Here are the influential voices leading the conversations where nonprofits and technology overlap.
The information age is upon us, and it’s producing information at such an enormous rate that many businesses and users have a hard time grasping it all. Big data is the term applied to this glut of data sets that are too long to manage without some kind of software or engineering to filter through it all efficiently.
So in summary: We’ve built tools that generate more information, which then require us to build more tools to interpret and analyze that information. Have things always been this complicated?

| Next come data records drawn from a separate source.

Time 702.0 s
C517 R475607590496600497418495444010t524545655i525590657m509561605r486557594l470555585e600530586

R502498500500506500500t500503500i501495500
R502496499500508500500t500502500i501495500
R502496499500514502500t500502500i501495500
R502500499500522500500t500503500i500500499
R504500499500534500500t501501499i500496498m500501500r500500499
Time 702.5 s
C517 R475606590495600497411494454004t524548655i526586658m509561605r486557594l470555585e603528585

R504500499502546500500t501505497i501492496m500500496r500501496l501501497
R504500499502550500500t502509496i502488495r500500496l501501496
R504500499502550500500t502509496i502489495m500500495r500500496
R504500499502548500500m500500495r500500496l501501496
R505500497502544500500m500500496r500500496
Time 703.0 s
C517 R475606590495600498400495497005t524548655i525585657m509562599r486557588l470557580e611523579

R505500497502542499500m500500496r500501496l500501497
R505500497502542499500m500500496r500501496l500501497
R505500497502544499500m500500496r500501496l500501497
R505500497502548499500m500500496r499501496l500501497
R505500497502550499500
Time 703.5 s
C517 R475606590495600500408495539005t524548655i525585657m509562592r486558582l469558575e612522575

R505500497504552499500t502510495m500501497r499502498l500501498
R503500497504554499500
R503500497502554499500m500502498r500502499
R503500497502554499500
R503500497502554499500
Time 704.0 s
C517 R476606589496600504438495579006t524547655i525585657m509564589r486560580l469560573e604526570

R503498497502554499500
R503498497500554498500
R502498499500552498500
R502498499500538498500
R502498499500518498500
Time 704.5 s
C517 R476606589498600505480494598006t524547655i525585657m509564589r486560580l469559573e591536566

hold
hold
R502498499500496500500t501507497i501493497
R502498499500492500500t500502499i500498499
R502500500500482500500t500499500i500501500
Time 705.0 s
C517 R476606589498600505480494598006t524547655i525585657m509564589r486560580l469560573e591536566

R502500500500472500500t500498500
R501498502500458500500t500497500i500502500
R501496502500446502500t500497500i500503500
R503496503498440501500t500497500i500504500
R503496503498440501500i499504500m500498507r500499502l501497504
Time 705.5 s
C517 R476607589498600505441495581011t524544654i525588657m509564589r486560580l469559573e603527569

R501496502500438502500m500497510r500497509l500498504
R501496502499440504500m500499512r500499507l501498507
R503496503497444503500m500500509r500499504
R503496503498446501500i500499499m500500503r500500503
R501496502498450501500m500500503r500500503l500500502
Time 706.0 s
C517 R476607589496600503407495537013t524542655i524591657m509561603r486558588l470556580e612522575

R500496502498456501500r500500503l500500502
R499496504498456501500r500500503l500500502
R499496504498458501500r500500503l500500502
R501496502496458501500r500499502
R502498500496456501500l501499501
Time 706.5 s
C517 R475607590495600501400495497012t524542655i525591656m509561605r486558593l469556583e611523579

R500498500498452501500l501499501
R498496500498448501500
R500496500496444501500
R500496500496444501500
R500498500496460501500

Chuck Hollis, vice president of global marketing at EMC, thinks big data isn’t all that new of a concept. In fact, it’s been at work in several industries for some time, he writes.
When considering big-data analytics, it's a relatively easy mental exercise to go vertical-by-vertical and come up with a half-dozen extremely compelling use cases that could be enabled by data science, data scientists and supporting infrastructure.
It's relatively new, and it's certainly extremely cool.
But the generic model of using big data — in its broader form — to support advanced knowledge workers is nothing new. Energy exploration. Weather modeling. Engineering simulations. Media and entertainment. Drug research.
No, these aren't the sexy web-scale companies that are the darling of the media; but they are pretty cool nonetheless when you get to understand what they do.
In one sense, the notion of creating incredible value from smart people working with enormous amounts of data is not really that new. The only thing that's new is the much broader applicability.